The press remains obdurate. On PBS’s NewsHour as recently as January 13, Jonathan Capehart (columnist for the Washington Post), one of the two panelists on Friday evenings who breaks down the week’s political news, displayed unwavering loyalty to Mr. Biden amidst his most recent problems, that of having housed classified documents, the same transgression for which Mr. Trump, say the liberal elite, must be indicted. But Mr. Capehart, like so many in the fourth estate, jumped to Biden’s defence like a wounded mother protecting its young. In the opening question from the moderator, Capehart went to great lengths to distinguish the difference between the Biden case and the Trump offense. Capehart summarized, “We are talking about 20 documents, classified documents from when Joe Biden was Vice-President of the USA. This is apples and basketballs.” 

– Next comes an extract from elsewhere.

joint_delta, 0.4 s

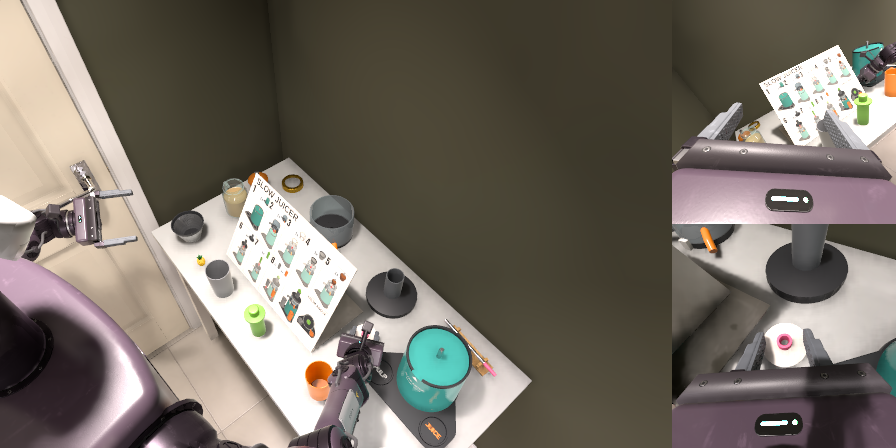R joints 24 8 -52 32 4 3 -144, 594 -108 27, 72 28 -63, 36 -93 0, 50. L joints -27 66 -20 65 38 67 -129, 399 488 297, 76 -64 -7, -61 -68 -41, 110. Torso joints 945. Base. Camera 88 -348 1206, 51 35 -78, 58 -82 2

“Those two objects are spherical in nature and that is all they have in common.” The columnist went on to argue that the case deserved nuance, it happens a lot more than people realize, and that plenty of National Security experts and lawyers can confirm the regular misplacement of classified material. He also suggested that the Biden team acted transparently when the matter became known, while Trump defied the National Archives requests leading to the FBI search (raid?). It’s as if everyone is to take comfort from the fact that Joe Biden, having been caught for the same indiscretion, after blasting his predecessor on national TV for taking the classified material, somehow deserves commendation for admitting the obvious. Capehart leaves out the part about this coming to light a week before the mid-term elections in November and draws no parallel between the crux of the matter, the heist of classified material, and the revealing of the imprudence. 

If one believes that Donald Trump should be indicted for stealing classified documents, the same standard should be applied to Mr. Biden. Liberals and the left spout off about equity in the context of outcome and opportunity. How about some equity when applying justice between two very privileged men who have both held the highest office in the land? Maybe that is too much to ask from a cultural elite bent on applying the old maxim that every man loves justice at another man’s expense.